An Egg a Day and How To Decode Labels on the Carton
Barring any allergies, an egg can be a very nutritionally dense food. A recently published study, out of the University of Finland may bring some hope for egg-lovers. The study shows that an egg a day did not have a significant effect on blood cholesterol levels of genetically susceptible individuals. You can read the study byclicking here.
If you are on a egg-restricted diet, we suggest you check in with your physician, nutritionist or other healthcare provider. Otherwise, go ahead and enjoy this nutritionally dense food. If you are introducing this into your diet for the first time, do not forget to check with your doctor or pharmacist to be sure it does not interfere with your medications.
When buying eggs, the labels on the cartons can be very confusing ranging from Farm Fresh to Cage Free to Free Range. Additional labels include All Natural, Organic, Certified Humane, Pasture-Raised and Pasteurized…the list goes on.
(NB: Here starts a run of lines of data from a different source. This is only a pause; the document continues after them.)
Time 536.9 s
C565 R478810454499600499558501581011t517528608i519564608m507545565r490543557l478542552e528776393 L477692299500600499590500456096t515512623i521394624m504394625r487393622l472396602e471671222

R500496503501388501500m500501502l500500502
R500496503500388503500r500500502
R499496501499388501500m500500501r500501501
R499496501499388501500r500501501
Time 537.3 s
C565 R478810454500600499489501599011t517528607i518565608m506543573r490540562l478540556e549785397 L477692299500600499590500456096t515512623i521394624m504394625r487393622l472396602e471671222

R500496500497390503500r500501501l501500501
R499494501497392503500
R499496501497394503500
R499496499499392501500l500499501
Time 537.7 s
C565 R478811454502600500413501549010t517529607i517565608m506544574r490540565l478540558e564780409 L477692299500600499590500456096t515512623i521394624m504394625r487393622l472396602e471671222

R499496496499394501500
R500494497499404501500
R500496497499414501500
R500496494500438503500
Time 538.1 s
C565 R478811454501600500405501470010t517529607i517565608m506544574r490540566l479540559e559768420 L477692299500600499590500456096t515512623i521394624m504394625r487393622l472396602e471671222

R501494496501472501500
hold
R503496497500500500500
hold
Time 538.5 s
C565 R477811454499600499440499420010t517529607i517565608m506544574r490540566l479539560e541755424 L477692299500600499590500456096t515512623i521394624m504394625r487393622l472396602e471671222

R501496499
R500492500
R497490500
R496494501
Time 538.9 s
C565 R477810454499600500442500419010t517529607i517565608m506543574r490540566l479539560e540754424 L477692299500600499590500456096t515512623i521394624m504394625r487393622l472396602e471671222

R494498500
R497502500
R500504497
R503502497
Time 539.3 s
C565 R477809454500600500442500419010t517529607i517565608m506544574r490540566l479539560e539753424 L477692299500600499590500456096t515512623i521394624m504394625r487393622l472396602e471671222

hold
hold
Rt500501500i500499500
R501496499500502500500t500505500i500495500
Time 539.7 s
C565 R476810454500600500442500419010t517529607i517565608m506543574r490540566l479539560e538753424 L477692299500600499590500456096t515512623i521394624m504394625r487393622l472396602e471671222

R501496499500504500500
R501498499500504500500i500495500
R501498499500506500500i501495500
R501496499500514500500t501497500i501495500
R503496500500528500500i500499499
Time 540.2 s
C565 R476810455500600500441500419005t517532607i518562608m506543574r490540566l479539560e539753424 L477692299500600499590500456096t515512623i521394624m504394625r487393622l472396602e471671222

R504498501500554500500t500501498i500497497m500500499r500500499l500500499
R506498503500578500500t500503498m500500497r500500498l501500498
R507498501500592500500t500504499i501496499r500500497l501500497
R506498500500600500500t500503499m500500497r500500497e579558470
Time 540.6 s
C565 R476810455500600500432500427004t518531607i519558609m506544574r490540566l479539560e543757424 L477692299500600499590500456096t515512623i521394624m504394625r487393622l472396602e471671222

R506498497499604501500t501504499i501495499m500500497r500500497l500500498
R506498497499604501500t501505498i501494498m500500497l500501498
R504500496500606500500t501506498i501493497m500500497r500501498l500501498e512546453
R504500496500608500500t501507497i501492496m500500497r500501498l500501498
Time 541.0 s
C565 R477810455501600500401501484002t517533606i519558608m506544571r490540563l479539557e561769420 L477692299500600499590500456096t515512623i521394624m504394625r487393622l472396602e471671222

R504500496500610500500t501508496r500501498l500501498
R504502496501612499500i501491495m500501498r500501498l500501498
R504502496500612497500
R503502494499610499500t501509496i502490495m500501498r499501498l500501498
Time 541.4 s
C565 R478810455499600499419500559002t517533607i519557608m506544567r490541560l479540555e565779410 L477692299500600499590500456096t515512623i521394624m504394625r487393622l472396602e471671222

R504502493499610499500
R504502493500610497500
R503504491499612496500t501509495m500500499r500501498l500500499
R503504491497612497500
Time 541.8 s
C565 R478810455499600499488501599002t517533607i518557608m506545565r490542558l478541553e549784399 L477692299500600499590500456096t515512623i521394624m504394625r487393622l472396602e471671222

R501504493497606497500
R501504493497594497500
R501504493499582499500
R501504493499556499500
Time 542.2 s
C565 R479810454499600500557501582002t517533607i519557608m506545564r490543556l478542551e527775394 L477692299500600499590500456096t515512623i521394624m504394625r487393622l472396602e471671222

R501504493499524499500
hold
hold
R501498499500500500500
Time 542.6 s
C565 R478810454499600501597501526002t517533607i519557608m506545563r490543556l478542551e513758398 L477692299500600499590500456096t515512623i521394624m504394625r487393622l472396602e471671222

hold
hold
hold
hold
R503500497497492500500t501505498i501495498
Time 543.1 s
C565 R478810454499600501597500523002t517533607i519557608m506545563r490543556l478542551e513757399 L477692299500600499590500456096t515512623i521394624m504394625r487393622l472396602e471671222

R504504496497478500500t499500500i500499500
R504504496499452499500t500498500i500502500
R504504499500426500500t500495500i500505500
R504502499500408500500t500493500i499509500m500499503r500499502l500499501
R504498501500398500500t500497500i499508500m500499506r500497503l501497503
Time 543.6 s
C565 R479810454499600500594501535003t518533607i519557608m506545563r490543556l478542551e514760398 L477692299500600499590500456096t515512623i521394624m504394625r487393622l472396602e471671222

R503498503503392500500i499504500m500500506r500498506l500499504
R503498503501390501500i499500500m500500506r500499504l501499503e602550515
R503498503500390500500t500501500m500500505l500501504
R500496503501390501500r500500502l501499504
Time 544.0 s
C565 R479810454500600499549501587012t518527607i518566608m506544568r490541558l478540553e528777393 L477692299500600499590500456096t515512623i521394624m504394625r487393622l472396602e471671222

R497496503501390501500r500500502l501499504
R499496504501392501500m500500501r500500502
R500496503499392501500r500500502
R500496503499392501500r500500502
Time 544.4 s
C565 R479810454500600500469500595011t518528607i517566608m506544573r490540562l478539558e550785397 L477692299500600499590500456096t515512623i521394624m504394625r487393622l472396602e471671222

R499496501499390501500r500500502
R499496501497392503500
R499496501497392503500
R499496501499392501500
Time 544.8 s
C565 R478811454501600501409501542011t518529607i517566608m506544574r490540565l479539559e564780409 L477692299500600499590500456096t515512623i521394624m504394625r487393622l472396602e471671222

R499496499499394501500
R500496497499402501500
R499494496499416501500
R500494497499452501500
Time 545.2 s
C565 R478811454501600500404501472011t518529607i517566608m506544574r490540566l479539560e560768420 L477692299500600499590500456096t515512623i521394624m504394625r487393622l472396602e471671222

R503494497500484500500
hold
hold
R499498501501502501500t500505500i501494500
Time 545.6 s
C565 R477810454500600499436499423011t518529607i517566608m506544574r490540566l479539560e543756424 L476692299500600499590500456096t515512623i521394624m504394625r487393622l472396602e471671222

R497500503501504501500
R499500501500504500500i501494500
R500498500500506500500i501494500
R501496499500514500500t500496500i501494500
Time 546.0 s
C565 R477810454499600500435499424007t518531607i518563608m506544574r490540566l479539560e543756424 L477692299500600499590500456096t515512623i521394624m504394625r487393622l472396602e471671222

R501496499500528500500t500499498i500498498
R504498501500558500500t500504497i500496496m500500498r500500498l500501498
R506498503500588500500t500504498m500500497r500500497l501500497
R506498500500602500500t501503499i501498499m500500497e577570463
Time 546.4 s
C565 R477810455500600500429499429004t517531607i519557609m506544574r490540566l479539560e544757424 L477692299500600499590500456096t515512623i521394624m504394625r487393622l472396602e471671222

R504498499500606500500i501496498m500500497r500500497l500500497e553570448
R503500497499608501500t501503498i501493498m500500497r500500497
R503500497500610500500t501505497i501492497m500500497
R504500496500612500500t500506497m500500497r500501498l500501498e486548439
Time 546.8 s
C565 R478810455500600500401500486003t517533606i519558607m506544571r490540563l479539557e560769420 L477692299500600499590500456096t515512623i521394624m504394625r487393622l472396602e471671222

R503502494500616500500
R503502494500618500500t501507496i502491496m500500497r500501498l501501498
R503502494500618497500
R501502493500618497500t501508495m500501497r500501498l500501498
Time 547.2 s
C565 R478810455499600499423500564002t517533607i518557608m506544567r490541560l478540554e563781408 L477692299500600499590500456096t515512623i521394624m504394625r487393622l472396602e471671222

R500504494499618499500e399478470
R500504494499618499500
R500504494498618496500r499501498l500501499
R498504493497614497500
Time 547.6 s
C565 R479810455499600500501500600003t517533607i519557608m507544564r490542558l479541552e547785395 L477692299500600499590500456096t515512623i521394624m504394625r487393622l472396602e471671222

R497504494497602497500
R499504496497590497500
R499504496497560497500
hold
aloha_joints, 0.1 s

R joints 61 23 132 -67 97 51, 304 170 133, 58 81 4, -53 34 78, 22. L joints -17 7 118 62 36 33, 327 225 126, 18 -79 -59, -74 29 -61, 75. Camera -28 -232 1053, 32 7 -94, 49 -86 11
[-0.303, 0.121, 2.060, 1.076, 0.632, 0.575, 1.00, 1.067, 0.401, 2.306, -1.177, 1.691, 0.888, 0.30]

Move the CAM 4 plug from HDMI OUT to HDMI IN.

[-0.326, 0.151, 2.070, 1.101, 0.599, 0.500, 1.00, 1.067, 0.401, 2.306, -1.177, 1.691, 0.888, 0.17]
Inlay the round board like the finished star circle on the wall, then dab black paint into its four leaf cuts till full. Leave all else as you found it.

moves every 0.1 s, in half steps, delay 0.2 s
There is an excellent article ion NPR.org breaking down the different labels and the details of what each one means.You can read it here.
So which one should you buy? My preference is to buy Organic or Certified Humane or Pasture-Raised (different from pasteurized) or better yet, from your local Farmer’s Market. Many regular grocery stores (not just Whole Foods:)) carries these with prices anywhere from $4-$6/dozen. The extra$$ it costs to avoid the hormone/antiobiotic containing eggs from conventional brands,will pay for itself over time:) There is also the chance that you may fall for the taste of these “non-conventional/industrially raised” eggs. Who said healthy cannot be yummy? So enjoy that egg but know what you are getting.